The Fed Gooses the Capital Markets

If you were watching capital markets closely yesterday, you saw a phenomenon that has rarely been seen before. I certainly never have. And it was linked to the Federal Reserve’s policy statement, released about 2:15pm Eastern time.


This was an extraordinary statement, containing several rarely-seen features. The first one, of course, was the commitment by the Fed to keep policy interest rates at or near zero until the middle of 2013. Never before to my knowledge has the Fed put a specific schedule on its interest-rate guidance. The expectation by market participants has been that the Fed would start raising rates as soon as economic conditions (notably unemployment) improved, and they could argue over the timing. Yesterday, that changed.

Any interest rate is the risk-adjusted sum of a series of shorter-term interest rates. When the Fed says that policy rates will be zero for the upcoming 24 months, they’re effectively telling the market that the interest rate on the two-year Treasury note is also zero.

That had an instant effect on the capital markets. It jacked the whole front-end of the yield curve down by nearly 30 basis points. The two-year note briefly traded at a record low yield of about 16.5 basis points. The 10-year note, which had been yielding about 2.30% at 2.15pm, suddenly zoomed upward in price, its yield plunging to an all-time low just above 2.03%.

All this happened in a matter of minutes. It was possibly the wildest move in rates that I’ve ever seen. And of course, the stock market followed rates lower, dumping about 350 Dow points in about 30 minutes.


What happened next was remarkable. About 2:45pm, rates suddenly reversed, and stocks came with them, leaping about 600 Dow points to close the session with solid gains. The two-year note finished the day yielding about 20 basis points, an all-time low, and the 10-year finished about 2.24%. After the close, talking heads rushed to explain the sudden reversal by saying that traders took half an hour to digest the Fed’s statements and decide that it was all good news after all.

I’m not buying that. You don’t really have time to think when the 10-year note is racing up to an all-time low yield. The shape of the tape yesterday afternoon just has the classic look of panic buying, followed by a panic reversal. It simply makes no economic sense for the 10-year yield to be near 2%. I also surmise (without direct evidence) that a lot of short covering went on in the final hour of stock trading yesterday.

Was it a “flash crash”? I doubt it. From what we know about flash crashes, they’re characterized by a withdrawal of liquidity as computer algorithms suddenly yank out their bids in market turbulence. But it looks to me that the rally in notes led the collapse in stocks. Lack of bids wasn’t the problem.

The other critically important aspect of the Fed’s announcement yesterday speaks to a new recognition that the problems faced by the US economy are structural in nature, rather than cyclical. This isn’t a garden-variety recession characterized by demand inadequacy, that can be alleviated with government stimulus spending. This is something different.


The Fed is silent on what the difference is. But if you’ve been reading me here at RedState for the past three years, you already know what I think: the consumer sector has to rebuild its personal balance sheets after the housing-bubble collapse.
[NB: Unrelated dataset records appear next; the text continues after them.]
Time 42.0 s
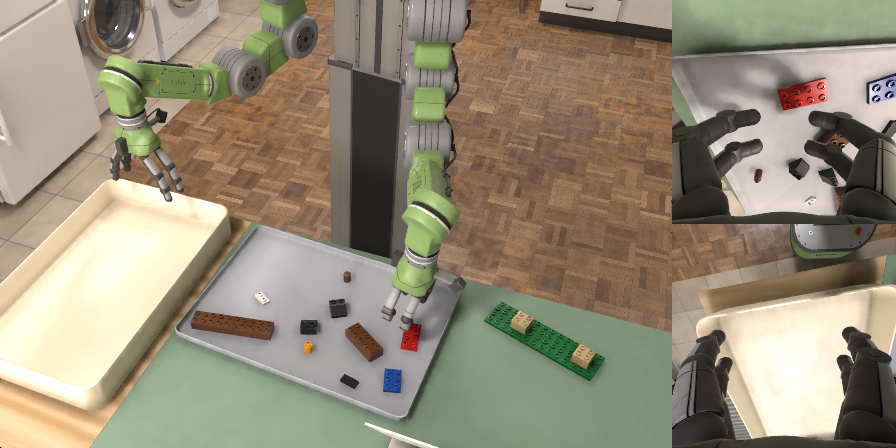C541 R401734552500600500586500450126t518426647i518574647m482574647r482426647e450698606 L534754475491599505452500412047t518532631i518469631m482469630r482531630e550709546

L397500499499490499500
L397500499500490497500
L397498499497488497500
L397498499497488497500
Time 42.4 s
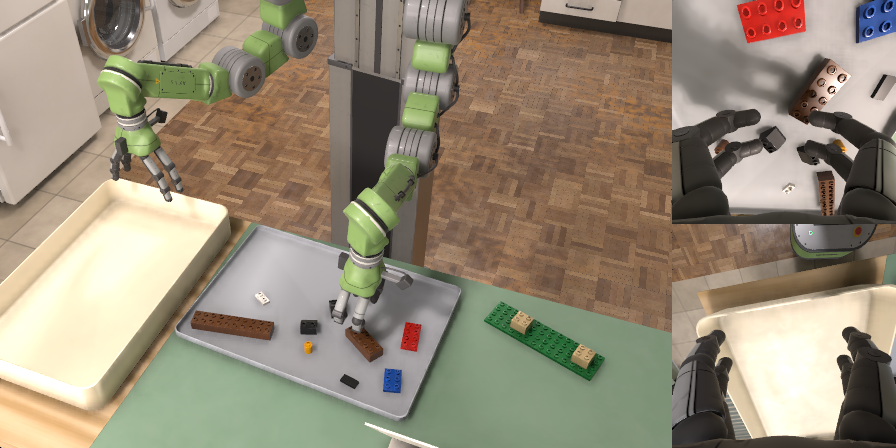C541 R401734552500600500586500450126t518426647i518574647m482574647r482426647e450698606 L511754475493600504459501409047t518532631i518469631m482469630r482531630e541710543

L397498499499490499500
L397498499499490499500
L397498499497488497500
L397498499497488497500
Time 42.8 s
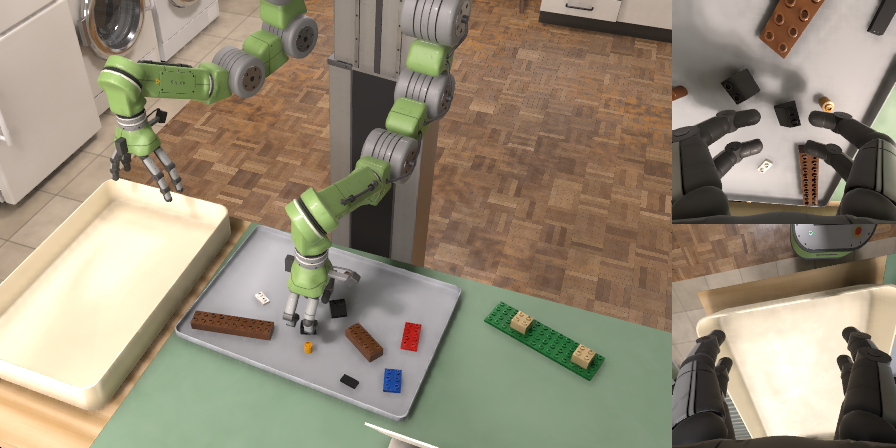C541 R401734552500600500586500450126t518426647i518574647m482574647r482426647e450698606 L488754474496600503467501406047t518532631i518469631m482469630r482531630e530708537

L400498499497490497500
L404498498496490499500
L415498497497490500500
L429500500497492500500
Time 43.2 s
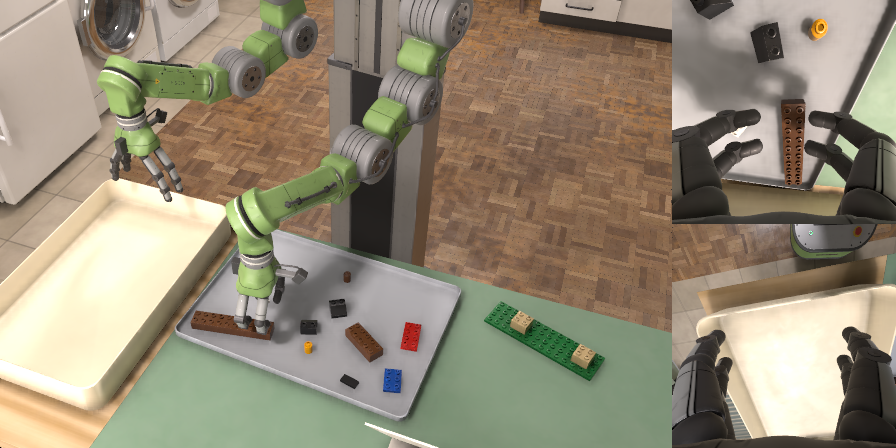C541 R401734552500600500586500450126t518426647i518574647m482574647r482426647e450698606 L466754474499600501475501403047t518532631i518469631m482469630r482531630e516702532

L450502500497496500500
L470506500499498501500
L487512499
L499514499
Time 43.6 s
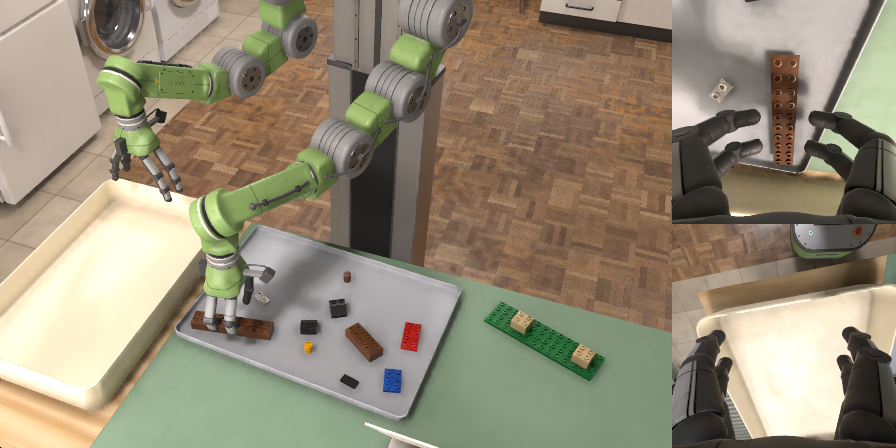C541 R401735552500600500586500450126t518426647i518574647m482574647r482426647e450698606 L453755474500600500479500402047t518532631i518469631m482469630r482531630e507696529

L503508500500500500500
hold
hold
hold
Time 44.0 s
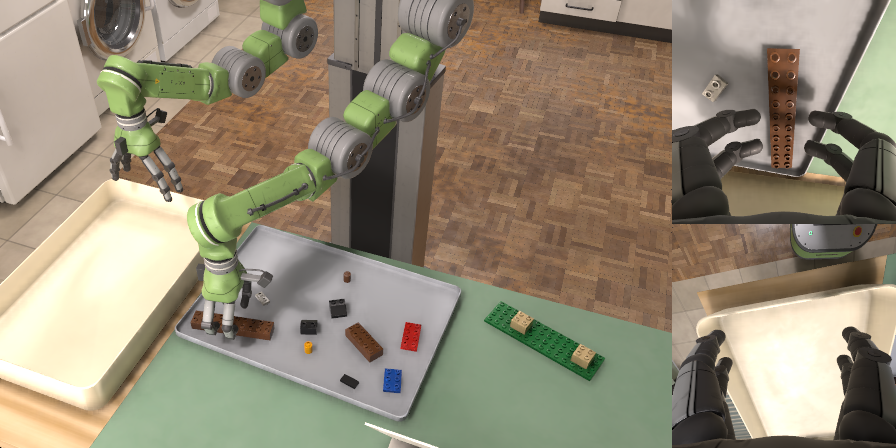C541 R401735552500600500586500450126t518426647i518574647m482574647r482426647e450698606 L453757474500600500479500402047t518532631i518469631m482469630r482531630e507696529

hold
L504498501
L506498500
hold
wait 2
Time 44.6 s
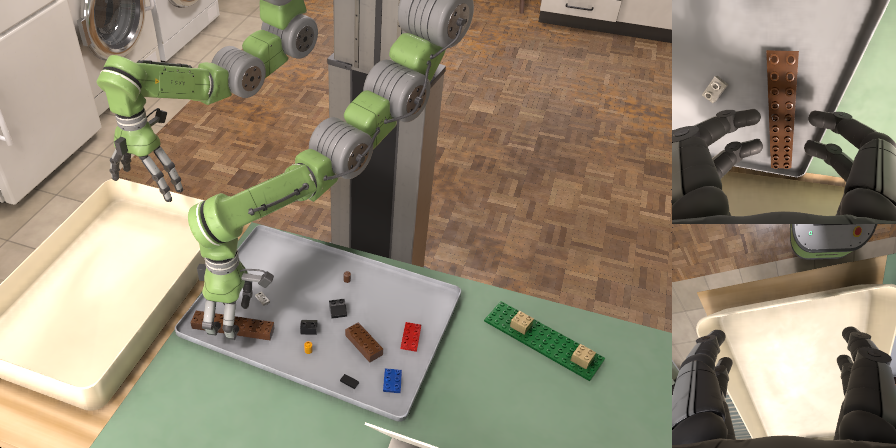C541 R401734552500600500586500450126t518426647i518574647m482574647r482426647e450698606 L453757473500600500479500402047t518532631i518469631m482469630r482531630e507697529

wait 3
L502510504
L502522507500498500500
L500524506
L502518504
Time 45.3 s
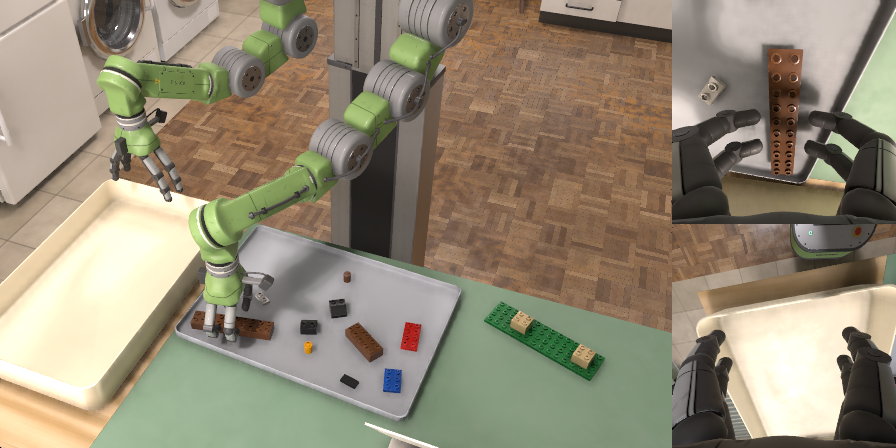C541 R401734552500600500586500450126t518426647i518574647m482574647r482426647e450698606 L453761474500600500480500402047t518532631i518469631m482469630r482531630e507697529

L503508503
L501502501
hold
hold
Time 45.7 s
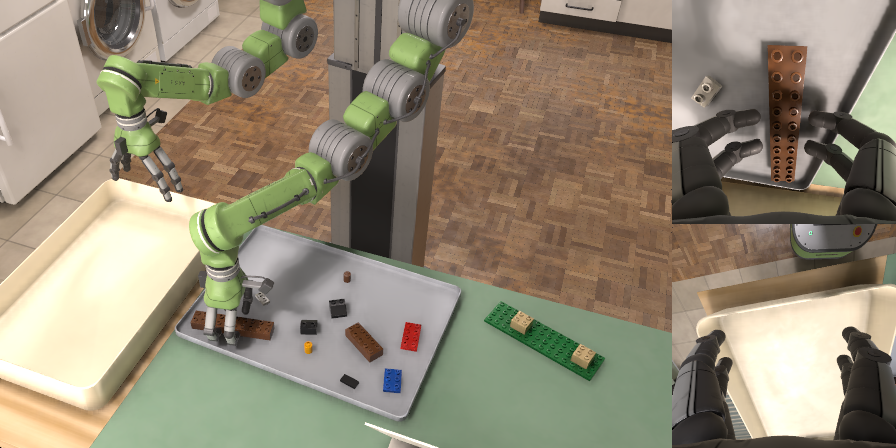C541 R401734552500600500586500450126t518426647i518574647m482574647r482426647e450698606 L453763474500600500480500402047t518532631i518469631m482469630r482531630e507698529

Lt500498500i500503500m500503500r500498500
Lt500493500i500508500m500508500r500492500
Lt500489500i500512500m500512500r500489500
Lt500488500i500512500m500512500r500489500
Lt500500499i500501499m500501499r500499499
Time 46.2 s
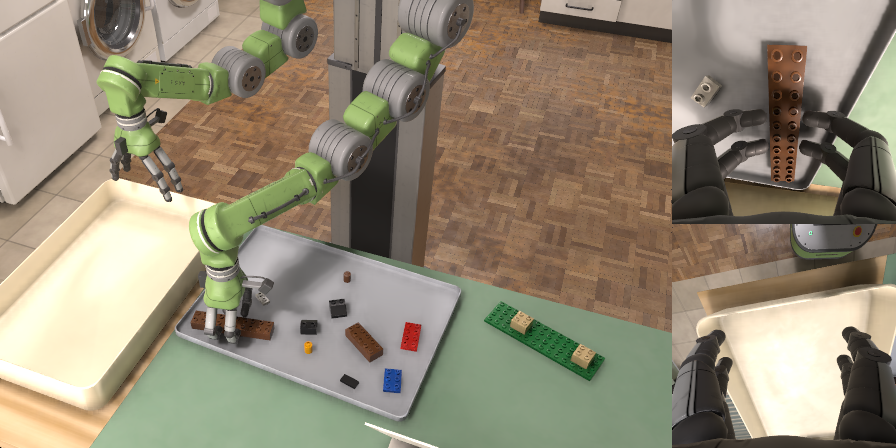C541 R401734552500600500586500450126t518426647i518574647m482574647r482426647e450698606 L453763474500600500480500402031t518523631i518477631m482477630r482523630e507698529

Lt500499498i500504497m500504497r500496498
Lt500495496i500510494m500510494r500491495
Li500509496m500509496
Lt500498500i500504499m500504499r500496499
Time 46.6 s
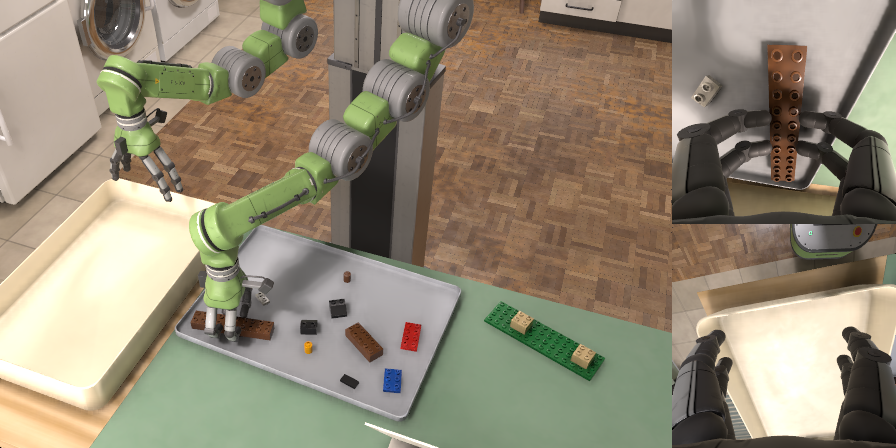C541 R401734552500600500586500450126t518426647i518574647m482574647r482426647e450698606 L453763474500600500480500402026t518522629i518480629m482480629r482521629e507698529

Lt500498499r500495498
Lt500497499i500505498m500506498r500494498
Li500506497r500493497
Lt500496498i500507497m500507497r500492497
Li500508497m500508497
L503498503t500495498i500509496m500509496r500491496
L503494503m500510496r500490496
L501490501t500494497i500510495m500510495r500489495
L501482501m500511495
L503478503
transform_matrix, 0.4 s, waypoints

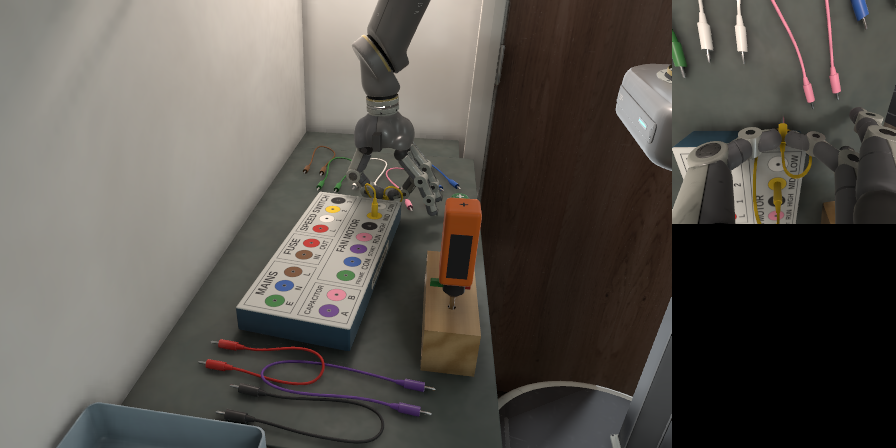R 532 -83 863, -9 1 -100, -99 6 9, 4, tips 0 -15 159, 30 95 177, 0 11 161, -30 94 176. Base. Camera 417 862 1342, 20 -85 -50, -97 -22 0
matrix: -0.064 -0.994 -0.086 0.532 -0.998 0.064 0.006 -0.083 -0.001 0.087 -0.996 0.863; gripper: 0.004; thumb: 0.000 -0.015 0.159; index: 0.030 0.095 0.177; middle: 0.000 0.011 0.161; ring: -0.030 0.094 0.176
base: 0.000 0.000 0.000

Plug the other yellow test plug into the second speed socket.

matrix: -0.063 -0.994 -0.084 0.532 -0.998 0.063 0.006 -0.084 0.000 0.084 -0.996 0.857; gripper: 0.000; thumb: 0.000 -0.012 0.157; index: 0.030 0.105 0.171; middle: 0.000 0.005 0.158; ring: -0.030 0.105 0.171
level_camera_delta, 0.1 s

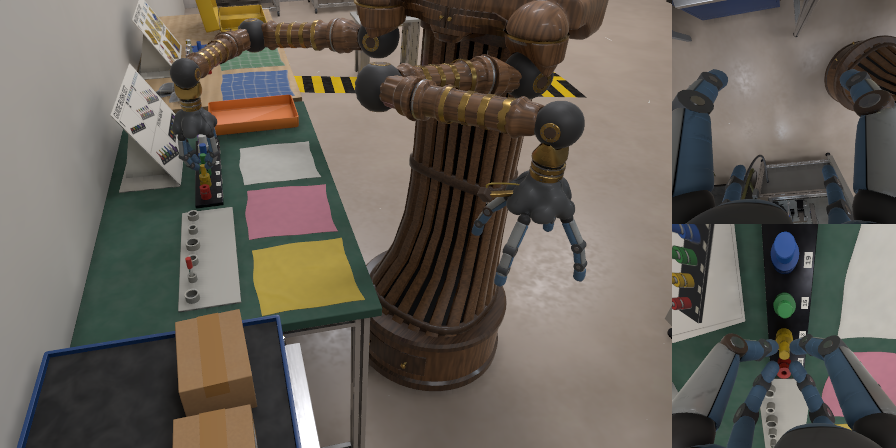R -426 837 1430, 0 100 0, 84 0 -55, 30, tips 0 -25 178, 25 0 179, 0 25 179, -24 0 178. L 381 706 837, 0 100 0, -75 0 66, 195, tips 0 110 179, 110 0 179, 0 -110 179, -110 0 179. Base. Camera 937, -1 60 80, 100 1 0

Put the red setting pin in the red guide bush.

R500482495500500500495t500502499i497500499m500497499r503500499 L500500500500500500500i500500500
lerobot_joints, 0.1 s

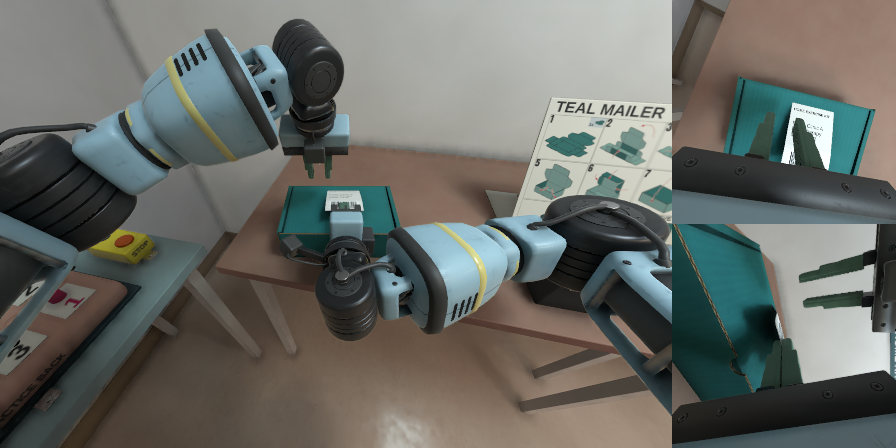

Individuals are trying to deleverage, a process that will reduce demand relative to trend for several years yet to come.

Deleveraging is secular, not caused by politics. But another major headwind in the economy comes from uncertainty among business people about future policy and regulations. It’s no exaggeration to say that the current Administration is the most anti-business in many years. Every time the President of the United States opens his mouth, he talks about raising taxes on business and capital. If you’re responsible for business investments and you have a pretty good idea that your future successes will be punished by higher taxes, wouldn’t you feel discouraged?

The bottom line is that structural changes in the global economy (including the still-huge problems in Europe) are needed to get things moving in the right direction again. A few hundred billion dollars in stupid stimulus spending isn’t going to do it. My interpretation is that the Fed is finally acknowledging this.

One more point, and this is something I’ve stressed repeatedly in private communications lately: we are NOT facing an imminent financial crisis in the manner of the disorders of 2007 and 2008. The liquidity impairments in interbank markets just aren’t there. The stock market in my view might yet have some way to fall, but we’re not at the edge of a meltdown. And the S&P debt downgrade is basically immaterial to the markets. But that’s a story for a different post.


And if you want an intensely contrarian market call, look at the 10-year note. No less recently than the last week of July, it was yielding over 3%. It’s had a simply incredible rally over the past two weeks. This rally might partially reverse over the next few weeks or months.